O enfaixamento está enraizado no coração das pessoas.
Se o senhor emitir essa ordem, muitos não compreenderão sua boa intenção e a reação será contrária, causando desordens e críticas contra Vossa Majestade.
Esse costume não traz mal à nossa Dinastia Ming, pelo contrário, tem seus benefícios.
Seria melhor não interferir — acrescentou, ponderando.
— Concordo, Majestade.
Esse costume existe desde tempos imemoriais.
Se o senhor estabelecer essa ordem, o povo pode se ressentir e criticar.
— Se as mulheres não enfaixarem os pés, elas se mostrarão em público, contrariando as normas de castidade.
Se os homens não cuidarem do exterior e as mulheres não se limitarem ao lar, muitos problemas surgirão.
Isso causará desordem.
Outro oficial continuou, e, vendo que o imperador não era tão inflexível, muitos outros começaram a expressar suas opiniões contrárias.
Zhu Yuanzhang permaneceu calado, ouvindo pacientemente.
Quando ninguém mais falou, finalmente falou:
— Desde quando? Que história é essa de “desde sempre”?
Não me enganem com essas mentiras!
Na era Xia, Shang, Zhou, Qin, Han, e durante a gloriosa Dinastia Tang, isso não existia!
Esse costume começou com os Song do Sul, uma dinastia fraca e humilhada pelos invasores Jin.
Sem poder lutar contra os invasores, eles ocuparam as mulheres, mutilando-as.
Não só não se envergonhavam, como se orgulhavam disso!
Na minha opinião, a fraqueza e a decadência dos Song do Sul estão relacionadas a esse costume!
— Além disso, essa história de que manter as mulheres dentro de casa as protege da imoralidade é conversa fiada!
Prender alguém dentro de casa não impede que ela tenha pensamentos.
Se ela quiser, nada pode segurar!
Se não quiser, nem precisa ser presa!
Zhu Yuanzhang, sentado no trono, repreendia severamente os ministros.
Muitos deles, apesar de criticarem em seus corações, não ousavam falar.
Se o imperador se casou com uma mulher de pés grandes, e a princesa também tinha pés grandes, claro que ele não apoiaria o enfaixamento.
Mas ninguém podia dizer isso em voz alta.
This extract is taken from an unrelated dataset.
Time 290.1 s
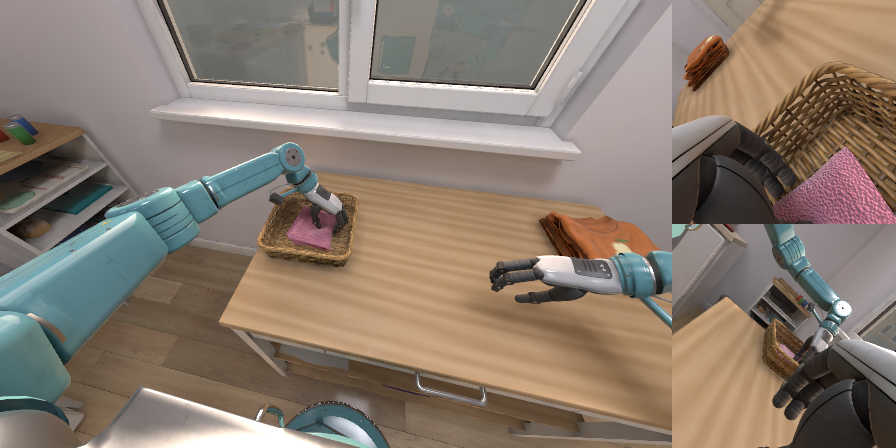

Esse costume era profundamente enraizado, e mudar um hábito tão enraizado no neoconfucionismo e na ética era muito difícil.
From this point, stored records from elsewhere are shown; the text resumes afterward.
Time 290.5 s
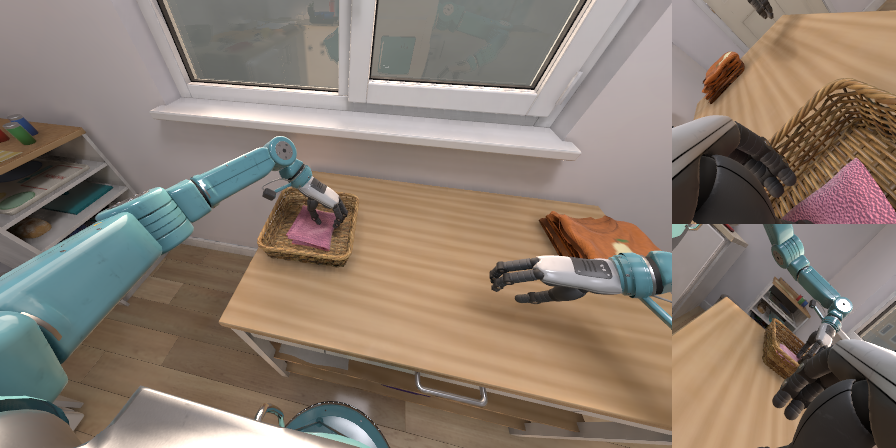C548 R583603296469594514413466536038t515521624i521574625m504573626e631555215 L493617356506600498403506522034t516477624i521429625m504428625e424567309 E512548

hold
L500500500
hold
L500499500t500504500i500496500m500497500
Para outras questões, Zhu Yuanzhang já havia sido firme, e ninguém ousava discordar.
Mas o enfaixamento era algo crucial para muitos, especialmente os intelectuais.
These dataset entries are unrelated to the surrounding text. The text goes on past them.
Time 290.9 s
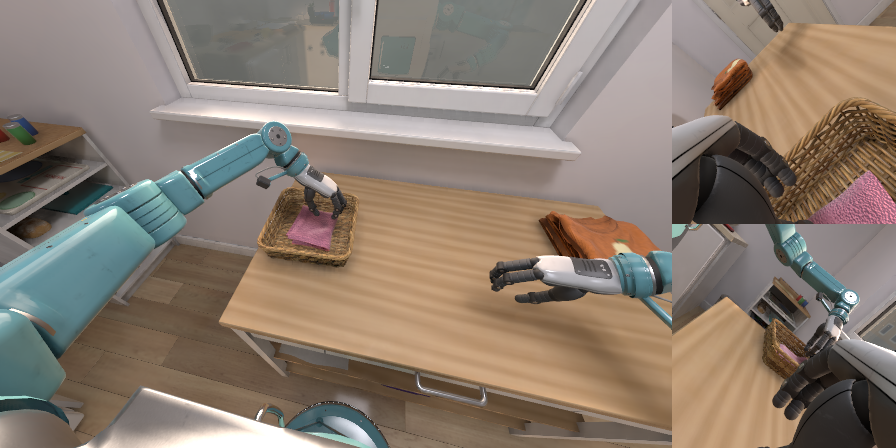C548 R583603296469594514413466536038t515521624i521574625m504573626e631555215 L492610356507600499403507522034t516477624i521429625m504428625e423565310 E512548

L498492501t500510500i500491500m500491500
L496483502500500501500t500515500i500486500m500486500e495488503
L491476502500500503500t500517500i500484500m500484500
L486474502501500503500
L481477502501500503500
Para eles, essa ordem era uma afronta, quase uma profanação.
Alguns ousaram se opor, tentando convencer o imperador a desistir dessa ideia absurda.
Mas ele não cedeu.
Quando o debate se prolongou, ele perdeu a paciência e exclamou:
— Eu convoquei vocês para anunciar a ordem, não para discutir!
Está decidido!
De agora em diante, as mulheres não podem enfaixar os pés.
Quem desobedecer será severamente punido!
Quem se opuser a essa ordem, eu mesmo farei enfaixar os pés dele para que sinta na pele!
Ao ouvir isso, a corte ficou em silêncio.
Ninguém mais ousou se opor.
Porque se o imperador dizia isso, ele certamente faria!
Para ele, esses oficiais não precisavam trabalhar pesado; mesmo que perdessem os pés, poderiam continuar a servir.
E ainda ficariam felizes por receberem apenas um par de sapatos a menos.
Todos prometeram cumprir a ordem.
Diante de Zhu Yuanzhang, todos eram obedientes.
Não havia quem ousasse fazer oposição.
Porque os que ousaram foram mortos, e suas mortes foram em vão, pois o imperador não aceitava suas críticas.
Esse era o poder de um fundador de dinastia.
Ele era o próprio ancestral, livre de tradições e leis ancestrais que pudessem limitá-lo.
Seu domínio era absoluto.
Após anunciar essas duas ordens, Zhu Yuanzhang encerrou a sessão.
Quanto às questões do Estaleiro de Barcos do Rio Long, ele achava melhor não tratar agora, pois eram assuntos complexos que não podiam ser expostos abertamente.
***
“Agora, daqui a dezenas ou centenas de anos, ninguém mais poderá zombar dos pés grandes das nossas irmãs, não é?” — pensou Zhu Yuanzhang, satisfeito.
Depois de resolver algumas questões de estado e lembrar da ordem dada para enviar móveis e materiais para Han Cheng, sentiu-se ainda melhor.
Imediatamente convocou alguém para esclarecer os detalhes, desejando que seu bom humor se mantivesse.